Fight Aging!

Researchers here demonstrate a method of interfering in the spread of alpha-synuclein aggregates, an approach that may slow the progression of synucleopathies such as Parkinson's disease. Like a number of other age-related neurodegenerative conditions, these are associated with and probably driven by the growing presence of specific misfolded or damaged proteins. The ideal approach is to find ways to safely remove these proteins, or understand and resolve the underlying reasons for their accumulation, both of which are paths that are so far proving to be more challenging than expected. Much of the research community remains focused on attempts to alter the late stage biochemistry of disease progression, however, as is the case here, rather than taking aim at root causes. This can be effective, but it is usually going to be much harder to prevent pathology without fixing the root causes than it is by going after those root causes.

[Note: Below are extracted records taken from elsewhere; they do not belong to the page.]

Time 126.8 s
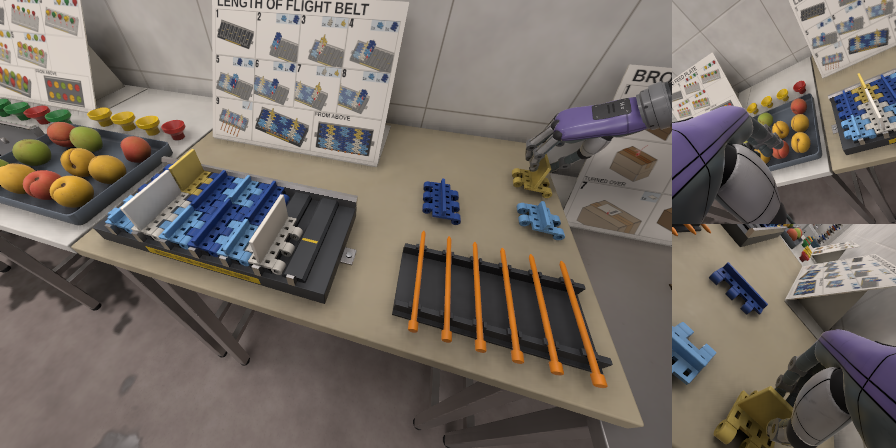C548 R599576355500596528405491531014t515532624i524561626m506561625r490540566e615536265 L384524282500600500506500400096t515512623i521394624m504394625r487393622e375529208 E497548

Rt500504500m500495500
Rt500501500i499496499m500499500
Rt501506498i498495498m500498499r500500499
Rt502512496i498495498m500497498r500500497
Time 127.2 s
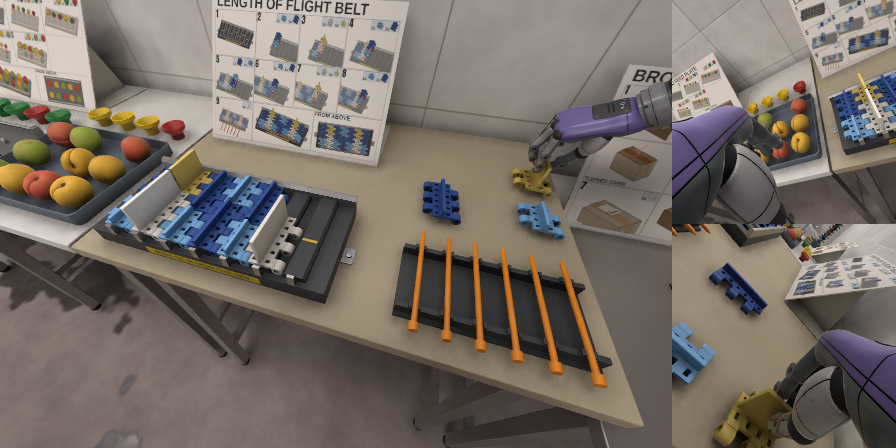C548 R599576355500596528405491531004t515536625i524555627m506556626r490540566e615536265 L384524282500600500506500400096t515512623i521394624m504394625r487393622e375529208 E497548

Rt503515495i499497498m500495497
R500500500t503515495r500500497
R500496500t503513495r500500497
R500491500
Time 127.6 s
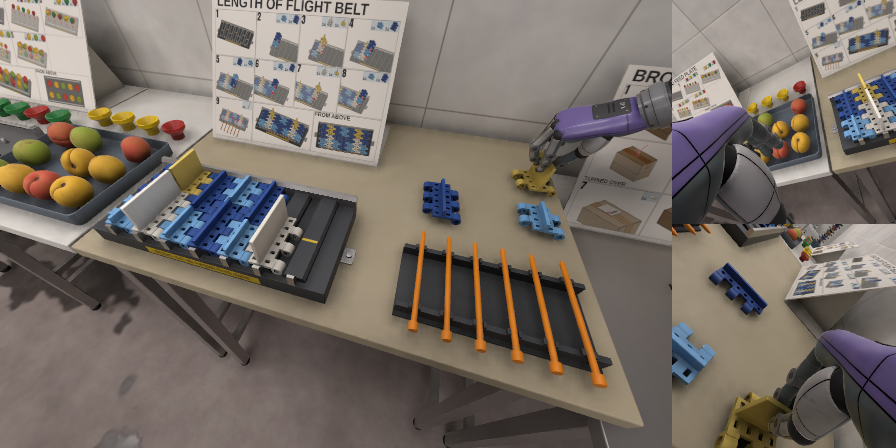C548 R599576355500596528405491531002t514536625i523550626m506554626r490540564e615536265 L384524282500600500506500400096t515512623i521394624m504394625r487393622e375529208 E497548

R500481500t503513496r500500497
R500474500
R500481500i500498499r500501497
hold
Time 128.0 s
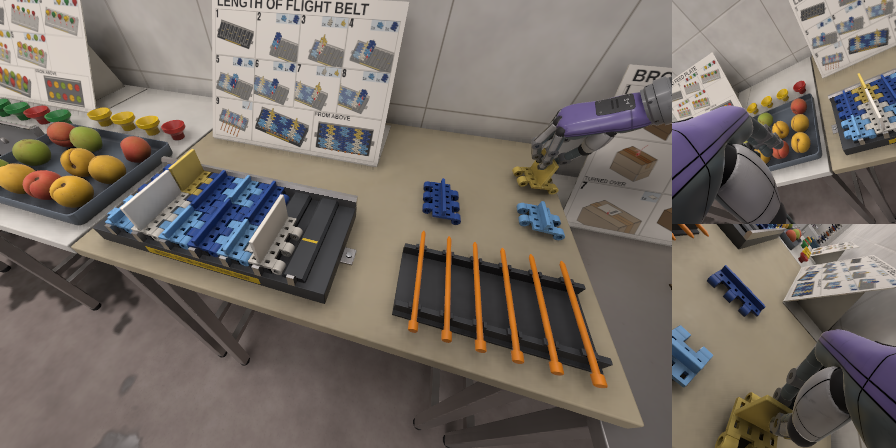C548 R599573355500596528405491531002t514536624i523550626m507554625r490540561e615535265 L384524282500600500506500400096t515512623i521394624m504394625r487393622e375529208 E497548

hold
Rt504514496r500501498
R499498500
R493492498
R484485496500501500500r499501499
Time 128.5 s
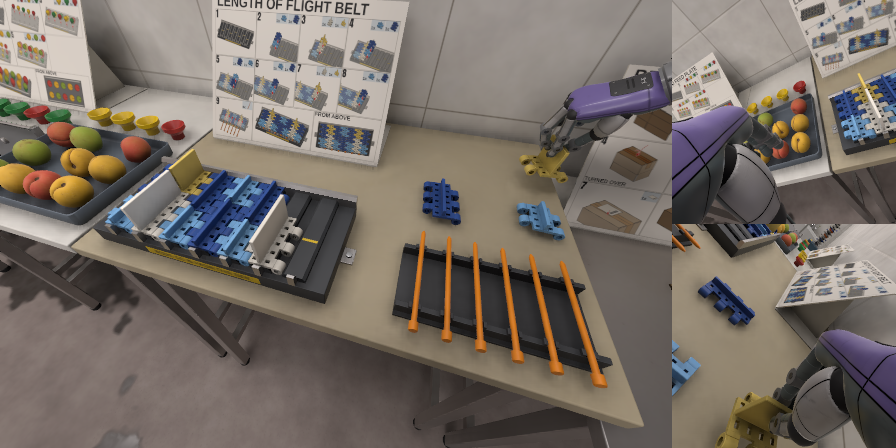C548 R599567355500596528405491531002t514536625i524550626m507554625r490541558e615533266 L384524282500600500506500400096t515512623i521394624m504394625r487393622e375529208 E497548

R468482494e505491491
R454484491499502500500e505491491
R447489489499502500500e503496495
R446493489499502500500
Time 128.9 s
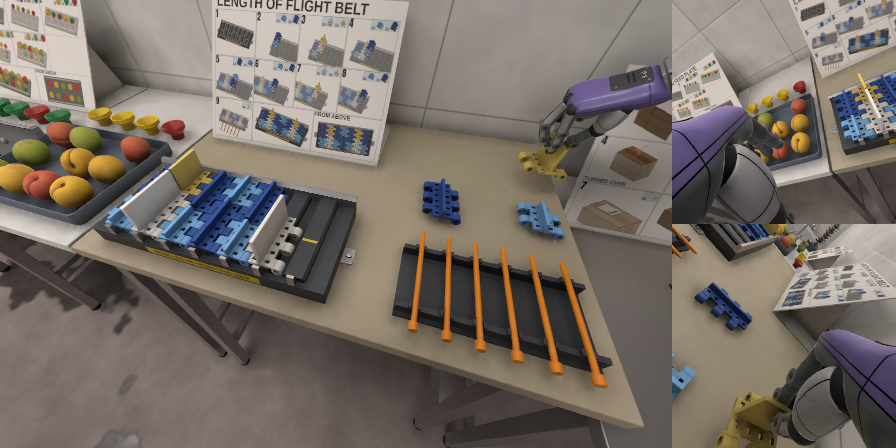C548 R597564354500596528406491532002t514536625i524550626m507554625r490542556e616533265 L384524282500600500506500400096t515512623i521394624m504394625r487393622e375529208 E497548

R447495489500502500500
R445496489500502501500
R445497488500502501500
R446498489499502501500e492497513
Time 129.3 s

Researchers report they have identified a protein that enables a toxic natural aggregate to spread from cell to cell in a mammal's brain - and a way to block that protein's action. The new findings hinge on how aggregates of alpha-synuclein protein enter brain cells. Abnormal clumps of alpha-synuclein protein are often found in autopsies of people with Parkinson's disease and are thought to cause the death of dopamine-producing brain cells. A few years ago, researchers published evidence for a novel theory that Parkinson's disease progresses as alpha-synuclein aggregates spread from brain cell to brain cell, inducing previously normal alpha-synuclein protein to aggregate, and gradually move from the "lower" brain structures responsible for movement and basic functions to "higher" areas associated with processes like memory and reasoning. "There was a lot of skepticism, but then other labs showed alpha-synuclein might spread from cell to cell."

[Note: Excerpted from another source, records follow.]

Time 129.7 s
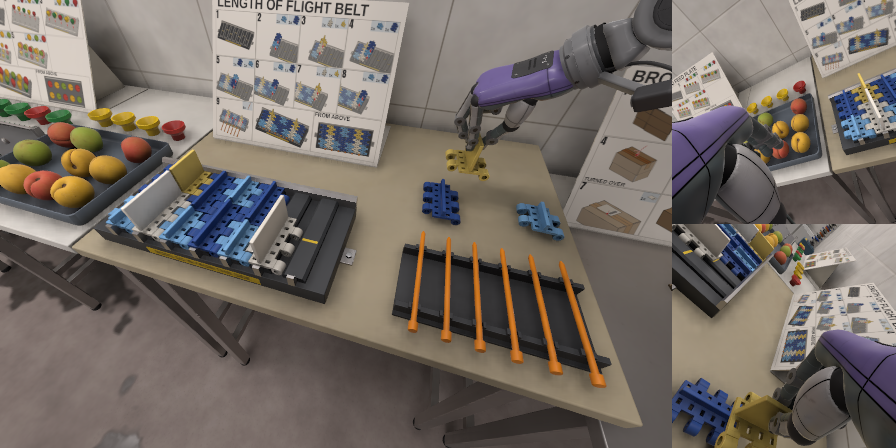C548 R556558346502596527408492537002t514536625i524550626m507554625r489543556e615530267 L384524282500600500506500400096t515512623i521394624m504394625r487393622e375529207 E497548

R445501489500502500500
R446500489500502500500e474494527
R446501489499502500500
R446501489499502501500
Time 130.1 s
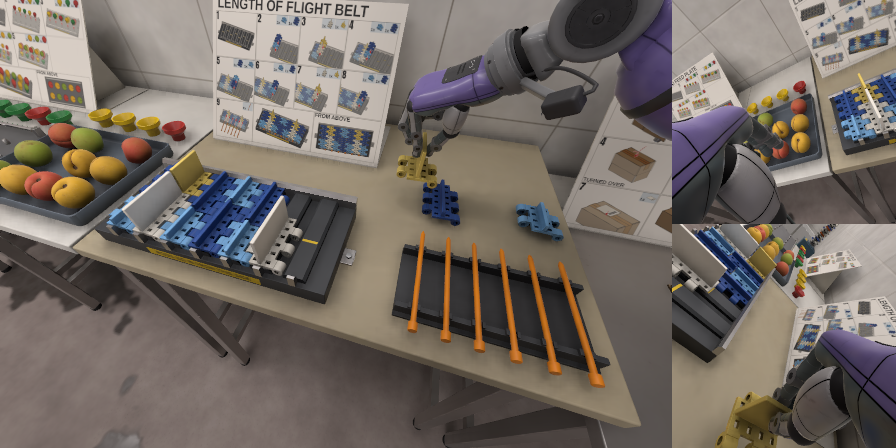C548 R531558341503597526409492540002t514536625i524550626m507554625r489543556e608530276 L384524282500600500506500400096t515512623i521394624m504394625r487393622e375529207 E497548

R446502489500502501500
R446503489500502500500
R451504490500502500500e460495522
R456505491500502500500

The researchers knew they were looking for a certain kind of protein called a transmembrane receptor, which is found on the outside of a cell and works like a lock in a door, admitting only proteins with the right "key." They first found a type of cells alpha-synuclein aggregates could not enter - a line of human brain cancer cells grown in the laboratory. The next step was to add genes for transmembrane receptors one by one to the cells and see whether any of them allowed the aggregates in. Three of the proteins did, and one, LAG3, had a heavy preference for latching on to alpha-synuclein aggregates over nonclumped alpha-synuclein. The team next bred mice that lacked the gene for LAG3 and injected them with alpha-synuclein aggregates. "Typical mice develop Parkinson's-like symptoms soon after they're injected, and within six months, half of their dopamine-making neurons die. But mice without LAG3 were almost completely protected from these effects."

Antibodies that blocked LAG3 had similar protective effects in cultured neurons, the researchers found. "We were excited to find not only how alpha-synuclein aggregates spread through the brain, but also that their progress could be blocked by existing antibodies." Antibodies targeting LAG3 are already in clinical trials to test whether they can beef up the immune system during chemotherapy. If those trials demonstrate the drugs' safety, the process of testing them as therapeutics for Parkinsons' disease might be sped up, he says. For now, the research team is planning to continue testing LAG3 antibodies in mice and to further explore LAG3's function.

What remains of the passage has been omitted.